Malheureusement, les concentrations des ligands organiques dans les eaux naturelles sont très mal connues. De plus, les constantes de complexation qui définissent les interactions entre ces ligands et les métaux sont aussi mal connues. Enfin ces modèles de calcul de spéciation supposent que les solutions sont à l'équilibre ce qui est rarement le cas dans les eaux naturelles. La détermination de la fraction ionique libre d'un métal dans un milieu aquatique reste un grand défi pour la chimie environnementale comme l'ont souligné Tusseau-Vuillemin et al. (2003).

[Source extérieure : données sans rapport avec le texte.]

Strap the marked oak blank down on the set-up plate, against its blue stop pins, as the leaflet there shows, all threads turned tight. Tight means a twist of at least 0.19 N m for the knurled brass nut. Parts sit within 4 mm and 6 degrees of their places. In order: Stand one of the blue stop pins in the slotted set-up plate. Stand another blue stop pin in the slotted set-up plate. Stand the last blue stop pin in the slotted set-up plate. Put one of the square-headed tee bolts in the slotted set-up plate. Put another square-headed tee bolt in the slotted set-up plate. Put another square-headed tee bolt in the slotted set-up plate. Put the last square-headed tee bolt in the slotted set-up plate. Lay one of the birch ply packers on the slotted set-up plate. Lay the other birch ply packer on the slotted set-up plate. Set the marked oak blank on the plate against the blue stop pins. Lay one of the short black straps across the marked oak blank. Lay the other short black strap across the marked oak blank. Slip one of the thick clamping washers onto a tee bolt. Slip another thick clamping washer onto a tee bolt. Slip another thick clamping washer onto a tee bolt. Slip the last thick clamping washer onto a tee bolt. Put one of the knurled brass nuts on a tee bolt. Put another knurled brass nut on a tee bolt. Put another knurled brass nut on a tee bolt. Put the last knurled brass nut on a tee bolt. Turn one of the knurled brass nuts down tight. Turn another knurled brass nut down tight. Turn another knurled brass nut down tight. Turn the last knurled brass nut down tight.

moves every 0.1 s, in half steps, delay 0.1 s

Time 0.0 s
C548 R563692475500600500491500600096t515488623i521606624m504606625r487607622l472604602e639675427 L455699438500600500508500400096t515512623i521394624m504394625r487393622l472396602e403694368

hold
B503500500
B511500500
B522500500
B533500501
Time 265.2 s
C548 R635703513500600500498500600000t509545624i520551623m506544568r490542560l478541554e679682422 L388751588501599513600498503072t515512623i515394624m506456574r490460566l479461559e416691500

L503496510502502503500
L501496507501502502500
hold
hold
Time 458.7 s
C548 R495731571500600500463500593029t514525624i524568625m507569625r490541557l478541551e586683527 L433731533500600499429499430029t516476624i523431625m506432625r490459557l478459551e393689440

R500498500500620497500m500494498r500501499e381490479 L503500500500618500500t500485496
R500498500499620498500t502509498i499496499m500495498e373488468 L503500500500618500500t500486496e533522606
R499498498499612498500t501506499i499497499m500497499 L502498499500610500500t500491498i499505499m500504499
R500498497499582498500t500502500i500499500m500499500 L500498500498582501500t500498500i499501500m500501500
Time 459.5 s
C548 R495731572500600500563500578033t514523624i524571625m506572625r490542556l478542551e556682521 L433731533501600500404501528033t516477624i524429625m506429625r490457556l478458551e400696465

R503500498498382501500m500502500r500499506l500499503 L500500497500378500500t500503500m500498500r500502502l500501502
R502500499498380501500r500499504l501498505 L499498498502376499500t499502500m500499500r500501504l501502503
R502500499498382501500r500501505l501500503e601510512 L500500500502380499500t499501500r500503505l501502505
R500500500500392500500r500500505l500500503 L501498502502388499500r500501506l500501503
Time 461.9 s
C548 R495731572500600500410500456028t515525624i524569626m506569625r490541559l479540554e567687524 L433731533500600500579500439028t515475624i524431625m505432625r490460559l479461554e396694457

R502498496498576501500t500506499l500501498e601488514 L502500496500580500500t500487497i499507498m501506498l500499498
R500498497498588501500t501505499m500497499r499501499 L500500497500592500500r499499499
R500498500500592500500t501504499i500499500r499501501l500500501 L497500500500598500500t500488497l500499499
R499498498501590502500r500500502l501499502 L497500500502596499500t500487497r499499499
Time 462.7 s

3.3 Modélisation de la biodisponibilité/toxicité

Le modèle de l'ion libre (FIAM) (Morel 1983) fut le premier modèle théorique permettant d'expliquer la biodisponibilité du métal libre pour les organismes simples. Par la suite est apparu le Biotic Ligand Model (BLM) (Di Toro et al. 2001). Dans ces modèles, la cellule biologique comporte des sites de surface susceptibles de complexer les métaux. Le flux de métaux incorporés dans la cellule est proportionnel à la concentration de métal fixé sur ces sites. Les différences entre ces deux modèles sont dans la prise en compte explicite (FIAM) ou implicite (BLM) des constantes de stabilité des ions entrant en compétition avec les métaux pour la complexation à la surface des cellules. Ces modèles prédisent que la complexation d'un métal réduit sa biodisponibilité. Le BLM a été récemment étendu avec succès aux micro-crustacés (Santore et al. 2001; De Schamphelaere et al. 2002) et au phytoplancton (Campbell et al. 2002; De Schamphelaere et al. 2005). Cependant, des exceptions aux prédictions du BLM ont été mises en évidence expérimentalement (Campbell et al. 2002). Ces modèles ne sont valides que si l'internalisation des métaux par la cellule est un processus lent au regard de la complexation à la surface des cellules et donc qu'un équilibre s'établit entre les complexes de surface et la solution, ce qui n'est pas toujours le cas. Par ailleurs, ces modèles supposent que l'internalisation des métaux se fait par un transport cationique, lequel peut être modifié par un effet de compétition (Vasquez et al., 2000) ou à une modification de la perméabilité de la membrane liée à la présence de divers composés (Penntinen et al., 1998).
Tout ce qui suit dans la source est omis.